Tras haber comprobado lo efectivo que resulta el aceite de cannabis para su hija, hoy los padres de Ailén no logran acceder a él. “Ahora te exigen hacer un trámite por internet, para lo cual tenés que gestionar una clave fiscal y escanear una cantidad demencial de documentación: desde el curriculum del médico y los consentimientos informados hasta la factura de compra del aceite anterior y unos códigos de laboratorio que no se sabe quién te los va a proveer. Se trata en suma de un montón de requisitos que no sólo son difíciles de cumplir sino que además representan un obstáculo casi infranqueable para las familias que no se manejan bien con internet o carecen de medios para digitalizar esa documentación”, cuenta el papá de Ailén.

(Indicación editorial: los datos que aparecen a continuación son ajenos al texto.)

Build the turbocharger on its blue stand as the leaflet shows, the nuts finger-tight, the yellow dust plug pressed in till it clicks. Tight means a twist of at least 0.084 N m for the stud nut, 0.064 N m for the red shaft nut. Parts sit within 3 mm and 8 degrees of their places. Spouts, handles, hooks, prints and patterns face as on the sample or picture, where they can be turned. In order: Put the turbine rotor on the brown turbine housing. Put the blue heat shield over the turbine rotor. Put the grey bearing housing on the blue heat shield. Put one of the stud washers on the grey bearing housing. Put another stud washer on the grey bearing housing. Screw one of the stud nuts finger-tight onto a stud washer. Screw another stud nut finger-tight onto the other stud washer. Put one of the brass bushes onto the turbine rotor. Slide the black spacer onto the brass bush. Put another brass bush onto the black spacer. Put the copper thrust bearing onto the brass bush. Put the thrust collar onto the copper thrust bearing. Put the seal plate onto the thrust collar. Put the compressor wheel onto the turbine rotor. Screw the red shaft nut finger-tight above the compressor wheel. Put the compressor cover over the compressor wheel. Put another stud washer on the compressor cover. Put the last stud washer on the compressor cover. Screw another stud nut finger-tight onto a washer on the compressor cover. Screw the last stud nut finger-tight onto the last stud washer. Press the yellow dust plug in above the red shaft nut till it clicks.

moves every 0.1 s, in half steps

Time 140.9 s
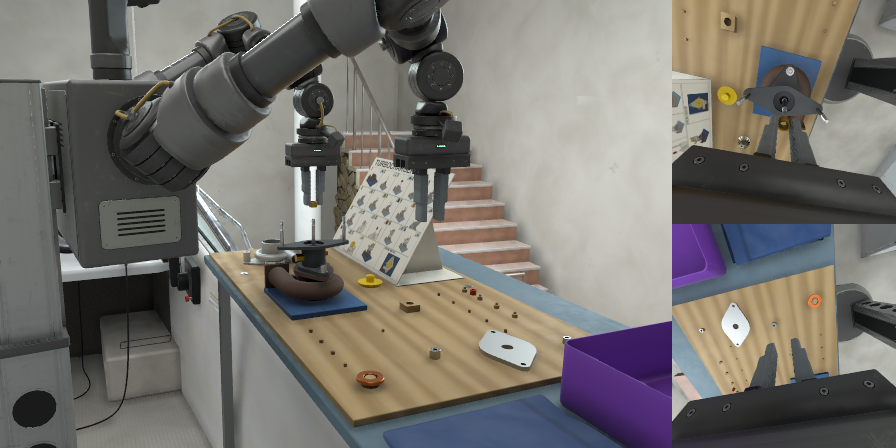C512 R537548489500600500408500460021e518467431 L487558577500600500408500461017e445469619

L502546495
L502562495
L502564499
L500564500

“La reglamentación de la ley, en lugar de facilitar, no ha hecho más que establecer un montón de trabas burocráticas para importar aceite”, sostiene Pedro Pianta, juez penal y padre de un hijo con Síndrome de Dravet que toma aceite de cannabis como parte de su tratamiento habitual.

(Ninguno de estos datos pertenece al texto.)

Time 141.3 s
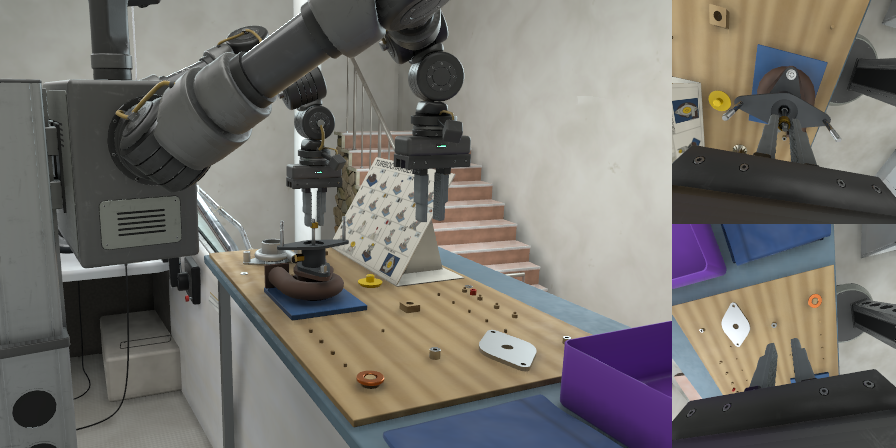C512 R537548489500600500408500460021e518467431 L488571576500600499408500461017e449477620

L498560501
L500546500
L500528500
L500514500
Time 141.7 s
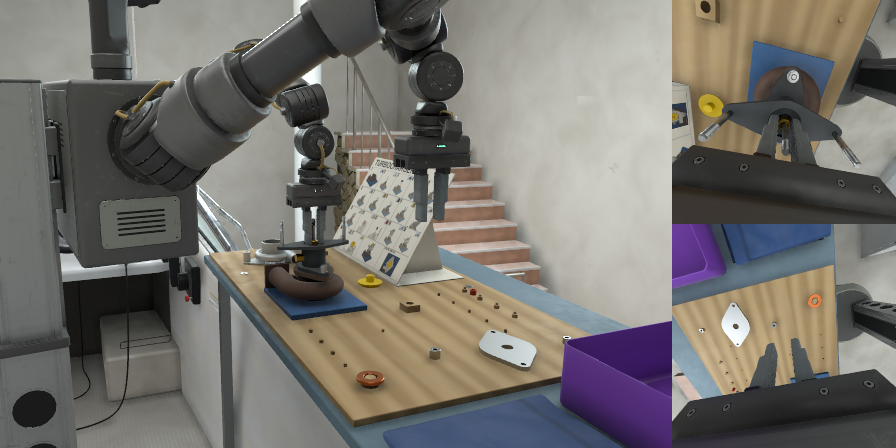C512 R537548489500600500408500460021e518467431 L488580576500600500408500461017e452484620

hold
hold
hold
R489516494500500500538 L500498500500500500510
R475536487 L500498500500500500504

“Lo veníamos recibiendo sin mayores dificultades hasta este año. En febrero fui a IOMA a renovar el trámite de solicitud para no quedarnos sin aceite y aunque presentamos todo lo que nos pidieron ahora nos enteramos de que no tiene ninguna validez porque el sistema cambió. Es un disparate lo que hicieron: no pueden cambiar las condiciones para atrás”, sostiene Pianta, cuyo hijo Pedro “no sólo logró controlar sus crisis sino también dormir después de años” gracias al aceite al que ahora no logra acceder.

“Mi hijo tiene 28 años y hasta sus 25 estuvo tomando una cantidad de medicamentos alopáticos que le produjeron muchísimo deterioro. Por eso cuando veo que se le entorpece el acceso al aceite de cannabis a papás de nenes chiquitos que podrían resultar muy beneficiados -asegura el juez- lo siento como una injusticia que me llena de indignación”.